This page contains ideas for development projects to be part of Google Summer of Code.

There are two main parts:

  • things that have to be done in the main application (called the host), which require skills in Qt and C++.
  • OpenFX plugins that have to be developped, which require skills in C++, computer graphics and image processing.

Natron host

Github project:

Natron heavily uses Qt, both for GUI and threads management. Natron still uses Qt 4, because the python bindings are still not available in Qt5. We will do the transition as soon as they become available.

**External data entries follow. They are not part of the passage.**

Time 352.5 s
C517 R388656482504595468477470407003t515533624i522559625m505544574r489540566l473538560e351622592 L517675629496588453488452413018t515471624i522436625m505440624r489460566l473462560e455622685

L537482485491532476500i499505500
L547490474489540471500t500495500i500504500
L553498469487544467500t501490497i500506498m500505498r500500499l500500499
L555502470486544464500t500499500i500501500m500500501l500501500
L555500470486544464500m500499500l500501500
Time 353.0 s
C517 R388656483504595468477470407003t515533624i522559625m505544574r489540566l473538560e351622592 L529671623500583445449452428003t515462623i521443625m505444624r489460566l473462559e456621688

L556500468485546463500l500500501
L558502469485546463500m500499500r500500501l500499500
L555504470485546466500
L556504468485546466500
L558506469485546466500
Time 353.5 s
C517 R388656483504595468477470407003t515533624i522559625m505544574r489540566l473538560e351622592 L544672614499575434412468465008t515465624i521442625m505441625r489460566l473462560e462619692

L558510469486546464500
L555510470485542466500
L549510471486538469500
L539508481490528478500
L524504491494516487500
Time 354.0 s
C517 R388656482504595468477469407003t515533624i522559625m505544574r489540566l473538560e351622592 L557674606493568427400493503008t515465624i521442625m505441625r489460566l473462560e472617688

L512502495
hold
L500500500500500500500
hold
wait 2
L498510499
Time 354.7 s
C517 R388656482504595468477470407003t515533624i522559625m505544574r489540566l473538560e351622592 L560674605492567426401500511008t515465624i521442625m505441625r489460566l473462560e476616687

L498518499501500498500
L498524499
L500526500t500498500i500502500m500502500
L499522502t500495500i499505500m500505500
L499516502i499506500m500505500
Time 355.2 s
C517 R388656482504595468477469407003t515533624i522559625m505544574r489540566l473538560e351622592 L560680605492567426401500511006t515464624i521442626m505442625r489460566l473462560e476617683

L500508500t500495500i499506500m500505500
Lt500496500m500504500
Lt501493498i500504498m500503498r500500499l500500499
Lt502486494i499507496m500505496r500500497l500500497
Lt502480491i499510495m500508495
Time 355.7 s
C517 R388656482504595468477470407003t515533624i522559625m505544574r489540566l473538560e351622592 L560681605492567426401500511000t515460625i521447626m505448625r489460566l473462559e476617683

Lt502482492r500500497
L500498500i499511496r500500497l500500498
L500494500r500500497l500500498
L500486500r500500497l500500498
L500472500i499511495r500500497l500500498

The Natron code is split into two main parts: Engine and Gui. Engine manages the images, projects (including loading and saving), parameters, interface with OpenFX plugins (via the HostSupport library), and the rendering itself. Gui manages the graphical interfaces to all these things.

Rotoscoping

Curves editing

  • Curves consisting of many samples, such as tracking results or results from external algorithms, or imported ascii data, should be convertible to piecewise cubic curves for easier editing. Curves will be easier to edit if there are no cusp points at the junction (i.e. keyframes) between cubics (derivatives should be continuous). Several methods may be proposed and tested. Multi-dimensional parameters should share the same keyframes for all dimensions for easier editing.

Vectorscope, Waveform, Image analysis

  • Natron would benefit from vectorscope and waveform displays to complement the Histogram display.
  • Image analysis and picking can be improved by adding the possibility to draw a profile of the image values along a segment drawn by the user.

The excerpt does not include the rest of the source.